Noble metals are promising laser desorption/ionization mass spectrometry (ldims) matrix materials exhibiting superior surface plasmon effects and higher hot carrier effects, thereby improving desorption and ionization of analytes. According to the invention, the mixed double noble metal nano particles are self-assembled through a liquid-liquid interface or an oil-water-oil three-phase interface, so that a novel uniformly and densely arranged plasma array is prepared; the plasma array can preferentially detect specific metabolites (e.g., nucleosides) by enhancing the binding affinity between chemical groups (e.g., basic nitrogen heterocycles (base ring nitrogen), exocyclic ketone groups (exocyclic keto groups), imidazole groups, etc.) and noble metals.

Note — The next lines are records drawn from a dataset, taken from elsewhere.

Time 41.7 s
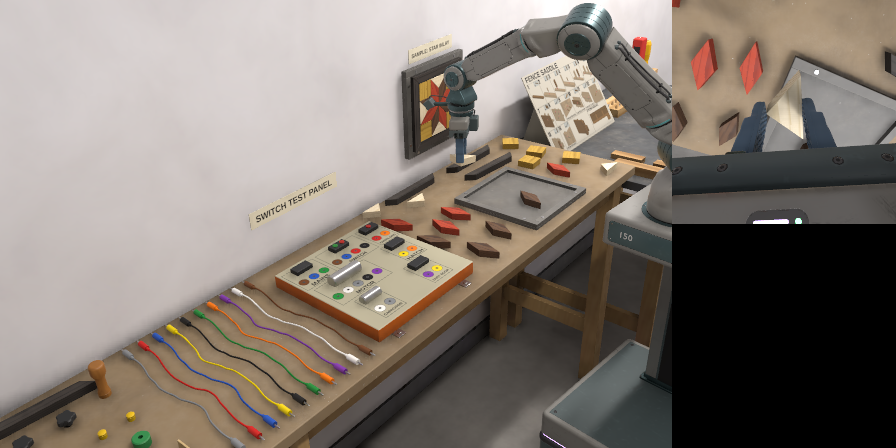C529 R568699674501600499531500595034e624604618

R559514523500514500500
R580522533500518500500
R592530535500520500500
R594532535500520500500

Compared with the prior art, the invention has the following beneficial effects:
the invention provides a novel plasma array formed by self-assembly of mixed bimetal nano materials, which can be used as a matrix material of matrix-assisted laser desorption ionization mass spectrum and is used for quantitative detection of nucleoside substances.
The invention aims to utilize self-assembled plasma arrays to assist LDI MS to detect nucleoside substances preferentially and quantitatively. The mixed bimetal plasma array is combined with mass spectrum, and has extremely strong affinity to nucleoside substances.
The detection method can realize the rapid (several seconds) and accurate (R) of inosine and adenosine by only consuming 4 mu L of natural biological fluid 2 >0.99 Quantification).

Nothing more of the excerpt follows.